BTW, hex data doesn't have a NaN value. But a popular thing we'd do is initialize it to:

  0xDEADBEEF

which is pretty unlikely to occur in the wild. So when dumping hex data, and DEADBEEF is in there, you're very likely looking at uninitialized data getting into the output.

That's great. Now how do you find out where the problem starts? What if DEADBEEF is in your dump, but it's just memory that isn't being used yet? Is it still a problem?

Note that this solves a mostly different problem -- using dangling pointers. This isn't about initialization.

-Steve

August 26, 2022
On Friday, 26 August 2022 at 01:01:24 UTC, Walter Bright wrote:
> On 8/25/2022 10:38 AM, Steven Schveighoffer wrote:
>> 0 is no better here *but also no worse*.
>
> 0 is equal or worse than NaN. It is true that sometimes 0 is equal. But it is *never* better.
>
>
> Using 0x00 was nowhere near as effective.

This seem be another string auto-decode problem to a basic type. It should implement similar to CheckedInt (as CheckedFloat?) for each case usage; not shoe horn into all use-cases


August 26, 2022
On 8/26/2022 9:28 AM, Steven Schveighoffer wrote:
> I fully don't ever expect any changes to come from this discussion.

True. I don't believe I've ever managed to change your mind!

> That's great. Now how do you find out where the problem starts?

The most important part is discovering that I *have* a problem.

Next, I grep for DEADBEEF in the source code.
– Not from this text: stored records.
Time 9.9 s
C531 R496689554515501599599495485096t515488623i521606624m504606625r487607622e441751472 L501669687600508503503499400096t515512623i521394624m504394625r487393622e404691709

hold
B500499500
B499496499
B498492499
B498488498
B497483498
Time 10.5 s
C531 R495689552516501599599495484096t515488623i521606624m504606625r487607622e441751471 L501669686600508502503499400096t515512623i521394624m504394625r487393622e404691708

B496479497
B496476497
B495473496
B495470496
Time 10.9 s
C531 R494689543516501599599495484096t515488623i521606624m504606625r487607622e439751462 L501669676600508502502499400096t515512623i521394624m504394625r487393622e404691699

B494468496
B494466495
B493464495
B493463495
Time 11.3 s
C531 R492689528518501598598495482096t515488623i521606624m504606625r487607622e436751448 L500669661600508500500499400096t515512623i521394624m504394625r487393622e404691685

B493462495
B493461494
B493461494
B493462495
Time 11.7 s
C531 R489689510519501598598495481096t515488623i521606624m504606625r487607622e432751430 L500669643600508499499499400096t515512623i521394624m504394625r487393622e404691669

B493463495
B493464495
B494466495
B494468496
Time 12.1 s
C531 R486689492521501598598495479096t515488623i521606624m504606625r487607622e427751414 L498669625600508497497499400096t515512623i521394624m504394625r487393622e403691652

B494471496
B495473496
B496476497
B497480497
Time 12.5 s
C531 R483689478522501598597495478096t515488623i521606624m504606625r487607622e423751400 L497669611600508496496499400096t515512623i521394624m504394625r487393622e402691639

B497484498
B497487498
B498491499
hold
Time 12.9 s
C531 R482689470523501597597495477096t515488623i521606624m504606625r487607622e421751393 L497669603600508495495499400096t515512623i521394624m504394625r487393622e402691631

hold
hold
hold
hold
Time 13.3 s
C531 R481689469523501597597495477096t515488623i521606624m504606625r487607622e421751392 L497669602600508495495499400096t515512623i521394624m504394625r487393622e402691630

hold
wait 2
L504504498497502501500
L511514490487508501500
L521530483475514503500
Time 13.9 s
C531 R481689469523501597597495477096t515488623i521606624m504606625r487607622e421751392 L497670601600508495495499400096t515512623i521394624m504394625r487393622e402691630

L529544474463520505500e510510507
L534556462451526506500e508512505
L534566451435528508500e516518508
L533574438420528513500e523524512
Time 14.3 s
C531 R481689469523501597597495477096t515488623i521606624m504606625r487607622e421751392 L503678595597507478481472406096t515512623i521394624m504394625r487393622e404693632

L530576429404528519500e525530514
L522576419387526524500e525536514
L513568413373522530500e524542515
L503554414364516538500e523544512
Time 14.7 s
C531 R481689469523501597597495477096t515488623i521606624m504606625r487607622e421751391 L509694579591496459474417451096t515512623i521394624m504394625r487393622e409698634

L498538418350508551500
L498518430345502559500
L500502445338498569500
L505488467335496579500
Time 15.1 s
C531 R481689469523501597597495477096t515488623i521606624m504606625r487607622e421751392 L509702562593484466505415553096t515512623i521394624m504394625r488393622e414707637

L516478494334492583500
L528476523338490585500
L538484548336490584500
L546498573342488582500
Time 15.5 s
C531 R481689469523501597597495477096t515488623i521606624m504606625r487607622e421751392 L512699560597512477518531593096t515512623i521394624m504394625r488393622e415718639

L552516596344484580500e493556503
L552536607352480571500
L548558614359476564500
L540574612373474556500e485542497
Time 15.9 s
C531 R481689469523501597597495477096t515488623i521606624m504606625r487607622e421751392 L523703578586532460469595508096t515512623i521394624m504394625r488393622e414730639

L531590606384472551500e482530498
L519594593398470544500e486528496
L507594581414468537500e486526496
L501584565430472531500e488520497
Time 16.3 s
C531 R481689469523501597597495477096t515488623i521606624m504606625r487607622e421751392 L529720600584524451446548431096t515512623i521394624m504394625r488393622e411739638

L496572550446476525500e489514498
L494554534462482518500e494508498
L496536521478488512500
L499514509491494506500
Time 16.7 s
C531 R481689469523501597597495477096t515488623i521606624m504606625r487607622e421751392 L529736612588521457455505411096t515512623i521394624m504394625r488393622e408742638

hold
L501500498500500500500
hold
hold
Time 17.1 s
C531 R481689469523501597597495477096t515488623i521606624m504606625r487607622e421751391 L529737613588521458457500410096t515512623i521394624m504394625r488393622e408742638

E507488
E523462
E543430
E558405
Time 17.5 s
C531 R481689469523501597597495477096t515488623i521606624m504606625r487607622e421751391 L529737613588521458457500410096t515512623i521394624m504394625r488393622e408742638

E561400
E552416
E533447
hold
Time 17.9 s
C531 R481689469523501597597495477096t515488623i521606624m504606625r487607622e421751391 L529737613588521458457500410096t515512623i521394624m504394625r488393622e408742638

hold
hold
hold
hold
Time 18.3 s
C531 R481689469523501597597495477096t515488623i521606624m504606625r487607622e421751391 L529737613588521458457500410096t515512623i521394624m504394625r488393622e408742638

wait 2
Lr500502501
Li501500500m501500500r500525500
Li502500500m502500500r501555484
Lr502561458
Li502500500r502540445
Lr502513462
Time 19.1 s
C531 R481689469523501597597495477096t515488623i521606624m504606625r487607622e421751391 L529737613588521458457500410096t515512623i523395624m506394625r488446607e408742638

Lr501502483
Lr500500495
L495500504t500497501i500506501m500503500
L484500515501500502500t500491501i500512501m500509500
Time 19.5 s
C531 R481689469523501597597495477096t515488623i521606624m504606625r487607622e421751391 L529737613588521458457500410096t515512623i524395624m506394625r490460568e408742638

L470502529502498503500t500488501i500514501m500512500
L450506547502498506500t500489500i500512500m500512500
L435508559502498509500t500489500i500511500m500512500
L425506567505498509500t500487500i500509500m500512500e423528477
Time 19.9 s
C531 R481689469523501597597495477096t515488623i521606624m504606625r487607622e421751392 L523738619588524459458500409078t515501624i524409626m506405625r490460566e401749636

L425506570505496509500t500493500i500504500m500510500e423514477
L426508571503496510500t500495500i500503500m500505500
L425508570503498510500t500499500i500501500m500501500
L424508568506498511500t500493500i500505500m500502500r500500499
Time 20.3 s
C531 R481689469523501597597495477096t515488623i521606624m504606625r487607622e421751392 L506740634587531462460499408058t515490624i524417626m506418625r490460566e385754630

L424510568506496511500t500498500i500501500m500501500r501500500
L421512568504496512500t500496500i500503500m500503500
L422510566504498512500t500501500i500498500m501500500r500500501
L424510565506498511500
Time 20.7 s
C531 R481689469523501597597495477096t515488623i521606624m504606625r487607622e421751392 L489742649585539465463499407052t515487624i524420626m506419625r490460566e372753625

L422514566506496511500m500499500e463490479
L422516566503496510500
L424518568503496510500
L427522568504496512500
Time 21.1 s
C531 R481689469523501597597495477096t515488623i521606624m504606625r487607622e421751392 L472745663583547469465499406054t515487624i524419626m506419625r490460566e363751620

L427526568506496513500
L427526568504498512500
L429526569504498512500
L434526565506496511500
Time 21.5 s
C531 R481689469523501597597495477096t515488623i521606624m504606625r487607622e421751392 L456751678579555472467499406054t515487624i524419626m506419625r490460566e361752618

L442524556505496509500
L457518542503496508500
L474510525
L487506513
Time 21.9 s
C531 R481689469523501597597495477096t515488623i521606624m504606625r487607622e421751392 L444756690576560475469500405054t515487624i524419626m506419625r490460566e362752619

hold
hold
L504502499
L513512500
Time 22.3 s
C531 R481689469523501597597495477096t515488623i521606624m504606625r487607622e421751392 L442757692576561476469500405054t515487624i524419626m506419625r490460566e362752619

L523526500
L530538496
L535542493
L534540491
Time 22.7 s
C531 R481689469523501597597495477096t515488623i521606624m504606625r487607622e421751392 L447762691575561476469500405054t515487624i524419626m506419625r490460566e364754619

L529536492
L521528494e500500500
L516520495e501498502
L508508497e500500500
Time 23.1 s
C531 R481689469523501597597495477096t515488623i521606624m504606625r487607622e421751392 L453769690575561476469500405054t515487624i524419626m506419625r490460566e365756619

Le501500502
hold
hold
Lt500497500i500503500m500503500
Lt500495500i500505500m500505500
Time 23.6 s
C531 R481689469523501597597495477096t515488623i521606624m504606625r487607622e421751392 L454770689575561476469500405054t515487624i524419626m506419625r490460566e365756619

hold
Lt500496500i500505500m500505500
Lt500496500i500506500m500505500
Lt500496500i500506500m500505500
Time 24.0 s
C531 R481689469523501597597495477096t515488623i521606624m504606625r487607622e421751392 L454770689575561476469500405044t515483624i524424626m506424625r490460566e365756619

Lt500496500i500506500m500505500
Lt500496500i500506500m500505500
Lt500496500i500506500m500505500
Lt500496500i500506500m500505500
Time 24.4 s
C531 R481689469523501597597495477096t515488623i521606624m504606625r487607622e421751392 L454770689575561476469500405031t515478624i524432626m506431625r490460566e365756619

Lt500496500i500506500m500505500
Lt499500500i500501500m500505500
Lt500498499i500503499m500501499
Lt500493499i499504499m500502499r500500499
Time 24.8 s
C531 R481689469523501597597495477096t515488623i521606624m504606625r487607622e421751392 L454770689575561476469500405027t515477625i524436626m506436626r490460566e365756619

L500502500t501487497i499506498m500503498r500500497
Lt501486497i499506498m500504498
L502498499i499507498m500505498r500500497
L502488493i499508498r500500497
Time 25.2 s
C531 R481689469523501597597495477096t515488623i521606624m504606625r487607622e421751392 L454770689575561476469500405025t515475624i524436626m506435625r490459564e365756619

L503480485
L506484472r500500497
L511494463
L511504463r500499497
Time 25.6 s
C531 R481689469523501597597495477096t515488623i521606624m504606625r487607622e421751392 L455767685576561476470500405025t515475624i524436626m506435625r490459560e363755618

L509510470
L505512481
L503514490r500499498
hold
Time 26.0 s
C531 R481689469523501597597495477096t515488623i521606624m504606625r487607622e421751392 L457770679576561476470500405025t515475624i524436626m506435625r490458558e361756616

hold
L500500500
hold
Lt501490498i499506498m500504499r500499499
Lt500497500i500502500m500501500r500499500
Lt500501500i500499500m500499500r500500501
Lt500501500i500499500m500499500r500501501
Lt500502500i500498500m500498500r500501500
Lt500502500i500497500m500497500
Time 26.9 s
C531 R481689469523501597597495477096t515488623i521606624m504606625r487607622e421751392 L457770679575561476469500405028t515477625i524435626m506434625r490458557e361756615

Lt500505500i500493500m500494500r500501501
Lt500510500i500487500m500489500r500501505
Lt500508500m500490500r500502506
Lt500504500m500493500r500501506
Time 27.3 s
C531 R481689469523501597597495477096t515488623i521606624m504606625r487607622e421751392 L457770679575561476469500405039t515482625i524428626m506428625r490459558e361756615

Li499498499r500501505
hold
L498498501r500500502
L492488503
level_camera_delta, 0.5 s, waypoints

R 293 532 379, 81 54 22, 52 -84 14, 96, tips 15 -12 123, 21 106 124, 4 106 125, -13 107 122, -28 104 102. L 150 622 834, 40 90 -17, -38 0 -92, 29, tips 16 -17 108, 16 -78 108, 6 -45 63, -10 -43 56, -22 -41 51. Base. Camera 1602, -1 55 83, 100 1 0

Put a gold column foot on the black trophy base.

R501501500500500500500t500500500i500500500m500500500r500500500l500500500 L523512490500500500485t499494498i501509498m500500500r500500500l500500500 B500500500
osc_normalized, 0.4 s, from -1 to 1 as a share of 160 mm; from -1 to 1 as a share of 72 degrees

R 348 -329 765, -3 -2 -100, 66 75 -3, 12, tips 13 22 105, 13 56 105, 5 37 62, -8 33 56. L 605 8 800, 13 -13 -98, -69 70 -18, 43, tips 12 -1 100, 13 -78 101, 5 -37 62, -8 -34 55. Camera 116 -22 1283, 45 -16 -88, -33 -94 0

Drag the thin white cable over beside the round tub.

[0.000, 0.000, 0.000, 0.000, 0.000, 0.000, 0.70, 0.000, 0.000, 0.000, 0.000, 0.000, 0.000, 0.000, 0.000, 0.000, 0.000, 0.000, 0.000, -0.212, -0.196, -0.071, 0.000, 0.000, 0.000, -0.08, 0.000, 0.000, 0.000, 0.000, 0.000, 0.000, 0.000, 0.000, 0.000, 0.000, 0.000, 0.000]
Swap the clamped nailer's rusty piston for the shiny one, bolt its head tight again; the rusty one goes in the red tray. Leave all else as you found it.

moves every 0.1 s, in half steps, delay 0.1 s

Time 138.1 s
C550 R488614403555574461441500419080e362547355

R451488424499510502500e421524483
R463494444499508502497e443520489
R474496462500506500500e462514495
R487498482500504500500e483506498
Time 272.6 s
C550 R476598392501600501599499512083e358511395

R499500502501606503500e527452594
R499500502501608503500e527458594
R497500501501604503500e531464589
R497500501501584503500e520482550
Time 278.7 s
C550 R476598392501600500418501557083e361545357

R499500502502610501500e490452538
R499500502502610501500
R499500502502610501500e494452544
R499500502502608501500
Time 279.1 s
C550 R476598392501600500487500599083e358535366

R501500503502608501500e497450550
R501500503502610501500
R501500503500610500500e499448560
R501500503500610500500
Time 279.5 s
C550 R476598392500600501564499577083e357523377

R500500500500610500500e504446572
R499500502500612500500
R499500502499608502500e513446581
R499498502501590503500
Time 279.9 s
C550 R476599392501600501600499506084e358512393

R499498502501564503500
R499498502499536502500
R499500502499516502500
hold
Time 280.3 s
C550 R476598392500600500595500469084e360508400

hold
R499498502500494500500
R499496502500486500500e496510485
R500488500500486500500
And go from there.

I am not making this up for the n.g. I have a *lot* of experience with it. I'm pointing out techniques that work. DEADBEEF turns a heisenbug into a reproducible bug. If it is reproducible, it is findable and fixable.


> What if DEADBEEF is in your dump, but it's just memory that isn't being used yet? Is it still a problem?

That depends on how you were using it.


> Note that this solves a mostly different problem -- using dangling pointers. This isn't about initialization.

It is. The first use case I mentioned was initializing data returned from malloc to DEADBEEF. malloc returns uninitialized data, and I wanted to make sure it wasn't data that just happened to be 0 and "work", because therein lies heisenbugs and madness.